The KGs we have produced can be expanded in different ways using other types of inferred edges in addition to the current data-driven ones. For example, the application of semantic reasoners for inductive learning can help us to detect generalizable rules that can help to infer additional facts or eliminate erroneous ones in the graph. Furthermore, an exercise equivalent to data-driven edge detection between genes can be conducted with other types of assays. For example, a collection of curated proteomics and chromatin accessibility samples could be used, along with tissue type, to infer context-dependent relations between proteins and, specifically, transcription factors.

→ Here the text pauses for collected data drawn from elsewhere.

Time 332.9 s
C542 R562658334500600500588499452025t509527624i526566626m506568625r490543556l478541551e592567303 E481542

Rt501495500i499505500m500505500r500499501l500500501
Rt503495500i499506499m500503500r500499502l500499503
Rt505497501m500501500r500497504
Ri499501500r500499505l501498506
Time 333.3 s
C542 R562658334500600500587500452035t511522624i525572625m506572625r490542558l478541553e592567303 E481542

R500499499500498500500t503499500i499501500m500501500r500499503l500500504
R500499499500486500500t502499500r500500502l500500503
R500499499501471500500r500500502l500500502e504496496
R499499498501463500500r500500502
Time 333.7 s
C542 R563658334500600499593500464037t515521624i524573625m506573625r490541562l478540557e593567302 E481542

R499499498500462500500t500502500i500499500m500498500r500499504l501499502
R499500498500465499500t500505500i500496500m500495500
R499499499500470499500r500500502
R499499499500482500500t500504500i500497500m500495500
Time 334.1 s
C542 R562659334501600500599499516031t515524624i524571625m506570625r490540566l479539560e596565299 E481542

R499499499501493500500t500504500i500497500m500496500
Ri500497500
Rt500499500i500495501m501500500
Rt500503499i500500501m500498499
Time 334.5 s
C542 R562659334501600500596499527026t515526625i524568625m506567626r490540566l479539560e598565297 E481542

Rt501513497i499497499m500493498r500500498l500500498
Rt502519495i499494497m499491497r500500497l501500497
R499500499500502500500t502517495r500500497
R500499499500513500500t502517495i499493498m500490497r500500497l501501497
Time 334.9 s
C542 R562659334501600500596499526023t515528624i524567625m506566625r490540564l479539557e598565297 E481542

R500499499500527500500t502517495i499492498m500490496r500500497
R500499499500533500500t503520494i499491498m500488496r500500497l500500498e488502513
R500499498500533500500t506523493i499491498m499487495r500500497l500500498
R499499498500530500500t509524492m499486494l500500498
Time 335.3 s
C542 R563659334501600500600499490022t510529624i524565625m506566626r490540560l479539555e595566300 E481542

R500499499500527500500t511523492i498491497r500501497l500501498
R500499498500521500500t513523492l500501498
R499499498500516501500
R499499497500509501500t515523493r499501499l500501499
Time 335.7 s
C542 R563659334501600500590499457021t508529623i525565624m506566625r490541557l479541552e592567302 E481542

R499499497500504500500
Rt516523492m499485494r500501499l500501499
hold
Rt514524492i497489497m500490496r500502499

Our unique approach to constructing semantic KGs tailored to specific tissue types, driven by empirical validation using human in vitro data, provides a resource ideally suited for analyzing new data from human in vitro experiments. It allows researchers to focus on context-specific downstream analysis of their ’omics experiments (as well as other in vitro techniques). By integrating biomedical knowledge across semantic domains, these KGs allow researchers to extract as much useful information as possible from human-relevant, time-efficient in vitro studies performed at large volume. In the particular case of toxicology, our combination of the expert knowledge incorporated into these graphs and data-driven inference from tens of thousands of assays in human tissue will drive the field of risk assessment forward by offering a holistic resource to be exploited when seeking the enrichment of adverse responses to chemical stressors.